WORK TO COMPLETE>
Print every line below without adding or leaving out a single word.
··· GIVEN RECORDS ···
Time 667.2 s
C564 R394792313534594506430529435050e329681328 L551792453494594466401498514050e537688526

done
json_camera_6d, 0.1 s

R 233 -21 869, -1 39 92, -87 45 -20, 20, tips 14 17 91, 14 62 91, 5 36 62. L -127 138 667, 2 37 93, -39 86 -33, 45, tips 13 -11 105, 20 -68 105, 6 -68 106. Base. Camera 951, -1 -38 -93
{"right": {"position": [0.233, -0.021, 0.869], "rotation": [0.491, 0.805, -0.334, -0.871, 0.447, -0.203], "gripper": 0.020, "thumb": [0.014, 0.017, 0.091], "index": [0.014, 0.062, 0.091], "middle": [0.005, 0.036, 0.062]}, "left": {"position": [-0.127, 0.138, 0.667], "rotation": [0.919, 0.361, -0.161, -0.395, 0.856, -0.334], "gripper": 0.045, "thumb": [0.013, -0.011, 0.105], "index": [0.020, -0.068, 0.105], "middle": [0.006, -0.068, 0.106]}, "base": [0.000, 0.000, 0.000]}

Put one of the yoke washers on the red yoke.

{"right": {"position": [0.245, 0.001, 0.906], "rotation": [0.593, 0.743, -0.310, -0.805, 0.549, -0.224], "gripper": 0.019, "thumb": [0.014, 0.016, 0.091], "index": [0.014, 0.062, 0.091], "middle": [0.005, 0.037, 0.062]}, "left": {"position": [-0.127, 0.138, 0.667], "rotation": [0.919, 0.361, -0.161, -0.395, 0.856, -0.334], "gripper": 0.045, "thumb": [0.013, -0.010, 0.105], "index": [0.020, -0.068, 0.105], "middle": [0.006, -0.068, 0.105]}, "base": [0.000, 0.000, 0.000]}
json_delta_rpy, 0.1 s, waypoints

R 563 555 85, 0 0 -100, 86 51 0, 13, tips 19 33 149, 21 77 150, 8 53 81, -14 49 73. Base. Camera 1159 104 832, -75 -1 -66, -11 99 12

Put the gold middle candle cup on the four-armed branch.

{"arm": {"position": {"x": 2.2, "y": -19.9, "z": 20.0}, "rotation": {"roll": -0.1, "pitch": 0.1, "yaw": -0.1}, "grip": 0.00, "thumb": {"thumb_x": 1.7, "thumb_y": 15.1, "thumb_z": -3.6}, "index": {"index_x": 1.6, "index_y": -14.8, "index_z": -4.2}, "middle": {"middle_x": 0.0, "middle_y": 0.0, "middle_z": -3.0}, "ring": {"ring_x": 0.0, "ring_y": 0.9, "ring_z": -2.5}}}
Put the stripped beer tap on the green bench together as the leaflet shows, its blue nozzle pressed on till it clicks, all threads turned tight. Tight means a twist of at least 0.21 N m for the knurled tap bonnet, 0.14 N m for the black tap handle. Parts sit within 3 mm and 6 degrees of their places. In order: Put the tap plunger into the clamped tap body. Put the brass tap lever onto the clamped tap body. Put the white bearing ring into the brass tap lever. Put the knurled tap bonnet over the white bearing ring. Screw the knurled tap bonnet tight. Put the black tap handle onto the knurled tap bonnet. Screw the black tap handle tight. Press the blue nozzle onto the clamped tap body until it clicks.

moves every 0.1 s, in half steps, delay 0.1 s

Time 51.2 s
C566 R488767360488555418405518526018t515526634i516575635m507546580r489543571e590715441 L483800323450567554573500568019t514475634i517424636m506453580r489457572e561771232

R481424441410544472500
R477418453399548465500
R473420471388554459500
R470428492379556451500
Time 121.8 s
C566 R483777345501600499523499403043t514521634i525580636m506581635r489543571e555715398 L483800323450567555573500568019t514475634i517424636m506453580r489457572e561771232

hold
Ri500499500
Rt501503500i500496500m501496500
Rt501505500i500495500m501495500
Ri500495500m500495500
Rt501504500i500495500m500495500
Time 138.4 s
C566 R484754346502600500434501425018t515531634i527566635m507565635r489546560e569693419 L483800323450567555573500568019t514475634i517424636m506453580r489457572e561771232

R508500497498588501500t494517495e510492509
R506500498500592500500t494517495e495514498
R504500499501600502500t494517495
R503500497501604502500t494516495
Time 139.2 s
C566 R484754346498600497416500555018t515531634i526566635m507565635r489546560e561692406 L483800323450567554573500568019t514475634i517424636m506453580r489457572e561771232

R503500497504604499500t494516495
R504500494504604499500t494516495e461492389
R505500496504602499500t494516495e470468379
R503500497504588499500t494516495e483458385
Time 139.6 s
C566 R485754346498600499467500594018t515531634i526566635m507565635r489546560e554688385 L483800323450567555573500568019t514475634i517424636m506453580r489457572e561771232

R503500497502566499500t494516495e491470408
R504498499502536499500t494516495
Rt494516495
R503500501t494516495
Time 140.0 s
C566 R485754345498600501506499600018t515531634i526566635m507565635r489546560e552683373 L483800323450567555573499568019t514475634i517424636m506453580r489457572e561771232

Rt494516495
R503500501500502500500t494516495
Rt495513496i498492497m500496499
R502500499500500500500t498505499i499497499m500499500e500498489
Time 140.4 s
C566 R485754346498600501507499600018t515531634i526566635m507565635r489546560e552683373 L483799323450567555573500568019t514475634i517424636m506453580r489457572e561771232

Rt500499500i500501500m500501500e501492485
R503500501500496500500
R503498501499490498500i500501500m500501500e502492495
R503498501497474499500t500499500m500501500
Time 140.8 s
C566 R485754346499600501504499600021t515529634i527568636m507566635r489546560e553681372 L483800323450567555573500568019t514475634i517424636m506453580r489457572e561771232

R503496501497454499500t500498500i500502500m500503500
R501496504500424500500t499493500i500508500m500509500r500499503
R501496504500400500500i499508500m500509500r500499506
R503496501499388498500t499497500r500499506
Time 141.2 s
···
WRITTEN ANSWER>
Time 667.2 s
C564 R394792313534594506430529435050e329681328 L551792453494594466401498514050e537688526

done
json_camera_6d, 0.1 s

R 233 -21 869, -1 39 92, -87 45 -20, 20, tips 14 17 91, 14 62 91, 5 36 62. L -127 138 667, 2 37 93, -39 86 -33, 45, tips 13 -11 105, 20 -68 105, 6 -68 106. Base. Camera 951, -1 -38 -93
{"right": {"position": [0.233, -0.021, 0.869], "rotation": [0.491, 0.805, -0.334, -0.871, 0.447, -0.203], "gripper": 0.020, "thumb": [0.014, 0.017, 0.091], "index": [0.014, 0.062, 0.091], "middle": [0.005, 0.036, 0.062]}, "left": {"position": [-0.127, 0.138, 0.667], "rotation": [0.919, 0.361, -0.161, -0.395, 0.856, -0.334], "gripper": 0.045, "thumb": [0.013, -0.011, 0.105], "index": [0.020, -0.068, 0.105], "middle": [0.006, -0.068, 0.106]}, "base": [0.000, 0.000, 0.000]}

Put one of the yoke washers on the red yoke.

{"right": {"position": [0.245, 0.001, 0.906], "rotation": [0.593, 0.743, -0.310, -0.805, 0.549, -0.224], "gripper": 0.019, "thumb": [0.014, 0.016, 0.091], "index": [0.014, 0.062, 0.091], "middle": [0.005, 0.037, 0.062]}, "left": {"position": [-0.127, 0.138, 0.667], "rotation": [0.919, 0.361, -0.161, -0.395, 0.856, -0.334], "gripper": 0.045, "thumb": [0.013, -0.010, 0.105], "index": [0.020, -0.068, 0.105], "middle": [0.006, -0.068, 0.105]}, "base": [0.000, 0.000, 0.000]}
json_delta_rpy, 0.1 s, waypoints

R 563 555 85, 0 0 -100, 86 51 0, 13, tips 19 33 149, 21 77 150, 8 53 81, -14 49 73. Base. Camera 1159 104 832, -75 -1 -66, -11 99 12

Put the gold middle candle cup on the four-armed branch.

{"arm": {"position": {"x": 2.2, "y": -19.9, "z": 20.0}, "rotation": {"roll": -0.1, "pitch": 0.1, "yaw": -0.1}, "grip": 0.00, "thumb": {"thumb_x": 1.7, "thumb_y": 15.1, "thumb_z": -3.6}, "index": {"index_x": 1.6, "index_y": -14.8, "index_z": -4.2}, "middle": {"middle_x": 0.0, "middle_y": 0.0, "middle_z": -3.0}, "ring": {"ring_x": 0.0, "ring_y": 0.9, "ring_z": -2.5}}}
Put the stripped beer tap on the green bench together as the leaflet shows, its blue nozzle pressed on till it clicks, all threads turned tight. Tight means a twist of at least 0.21 N m for the knurled tap bonnet, 0.14 N m for the black tap handle. Parts sit within 3 mm and 6 degrees of their places. In order: Put the tap plunger into the clamped tap body. Put the brass tap lever onto the clamped tap body. Put the white bearing ring into the brass tap lever. Put the knurled tap bonnet over the white bearing ring. Screw the knurled tap bonnet tight. Put the black tap handle onto the knurled tap bonnet. Screw the black tap handle tight. Press the blue nozzle onto the clamped tap body until it clicks.

moves every 0.1 s, in half steps, delay 0.1 s

Time 51.2 s
C566 R488767360488555418405518526018t515526634i516575635m507546580r489543571e590715441 L483800323450567554573500568019t514475634i517424636m506453580r489457572e561771232

R481424441410544472500
R477418453399548465500
R473420471388554459500
R470428492379556451500
Time 121.8 s
C566 R483777345501600499523499403043t514521634i525580636m506581635r489543571e555715398 L483800323450567555573500568019t514475634i517424636m506453580r489457572e561771232

hold
Ri500499500
Rt501503500i500496500m501496500
Rt501505500i500495500m501495500
Ri500495500m500495500
Rt501504500i500495500m500495500
Time 138.4 s
C566 R484754346502600500434501425018t515531634i527566635m507565635r489546560e569693419 L483800323450567555573500568019t514475634i517424636m506453580r489457572e561771232

R508500497498588501500t494517495e510492509
R506500498500592500500t494517495e495514498
R504500499501600502500t494517495
R503500497501604502500t494516495
Time 139.2 s
C566 R484754346498600497416500555018t515531634i526566635m507565635r489546560e561692406 L483800323450567554573500568019t514475634i517424636m506453580r489457572e561771232

R503500497504604499500t494516495
R504500494504604499500t494516495e461492389
R505500496504602499500t494516495e470468379
R503500497504588499500t494516495e483458385
Time 139.6 s
C566 R485754346498600499467500594018t515531634i526566635m507565635r489546560e554688385 L483800323450567555573500568019t514475634i517424636m506453580r489457572e561771232

R503500497502566499500t494516495e491470408
R504498499502536499500t494516495
Rt494516495
R503500501t494516495
Time 140.0 s
C566 R485754345498600501506499600018t515531634i526566635m507565635r489546560e552683373 L483800323450567555573499568019t514475634i517424636m506453580r489457572e561771232

Rt494516495
R503500501500502500500t494516495
Rt495513496i498492497m500496499
R502500499500500500500t498505499i499497499m500499500e500498489
Time 140.4 s
C566 R485754346498600501507499600018t515531634i526566635m507565635r489546560e552683373 L483799323450567555573500568019t514475634i517424636m506453580r489457572e561771232

Rt500499500i500501500m500501500e501492485
R503500501500496500500
R503498501499490498500i500501500m500501500e502492495
R503498501497474499500t500499500m500501500
Time 140.8 s
C566 R485754346499600501504499600021t515529634i527568636m507566635r489546560e553681372 L483800323450567555573500568019t514475634i517424636m506453580r489457572e561771232

R503496501497454499500t500498500i500502500m500503500
R501496504500424500500t499493500i500508500m500509500r500499503
R501496504500400500500i499508500m500509500r500499506
R503496501499388498500t499497500r500499506
Time 141.2 s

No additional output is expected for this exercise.